I am conducting an observational study with 150K subjects to compare the hospital 30 day readmission rate of two groups within 6 months before and after an intervention. To have a readmission the patient has to be admitted in the hospital in the first place which doesn’t happen for most of the sample. A sample of my data is:
ID | Timeperiod | Readmission Occurred |
---|---|---|
1 | Pre | 1 |
1 | Pre | 0 |
1 | Pre | 0 |
1 | Post | 0 |
2 | Post | 0 |
3 | Pre | 1 |
4 | Post | 1 |
From just the sample above if there were 4 admissions in the pre period and 3 admissions in the post period. In the pre period 2 out of 4 readmitted and in the post period 1 out of 3 readmitted. Another way to present my data is by subject:
ID | Timeperiod | Number of Admissions | Number of Readmissions | Readmission Rate |
---|---|---|---|---|
1 | Pre | 3 | 1 | .33 |
1 | Post | 1 | 0 | 0 |
2 | Pre | 0 | 0 | NA |
2 | Post | 1 | 0 | 0 |
3 | Pre | 1 | 1 | 1 |
3 | Post | 0 | 0 | NA |
4 | Pre | 0 | 0 | NA |
4 | Post | 1 | 1 | 1 |
I need to summarize my data to find the readmission rate and then see if the difference is significant.

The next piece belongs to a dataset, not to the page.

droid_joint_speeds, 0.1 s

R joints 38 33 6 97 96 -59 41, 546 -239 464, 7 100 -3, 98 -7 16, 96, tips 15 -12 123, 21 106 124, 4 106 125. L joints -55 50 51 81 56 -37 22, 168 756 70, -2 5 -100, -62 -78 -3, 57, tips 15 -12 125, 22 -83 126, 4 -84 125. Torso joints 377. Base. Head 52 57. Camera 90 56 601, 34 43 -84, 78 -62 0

The problems I have are:
- The observations on each subject are not independent
- There are a lot of patients with either no observations in the pre or post time period because they never went to the hospital
- Do I compare the overall readmission rate (2/4 compared to 1/3) or the average readmission rate per patient (66% compared to 33% ignoring the NAs because of the 0 observations)?
- What statistical test would be recommended to test the difference in proportions?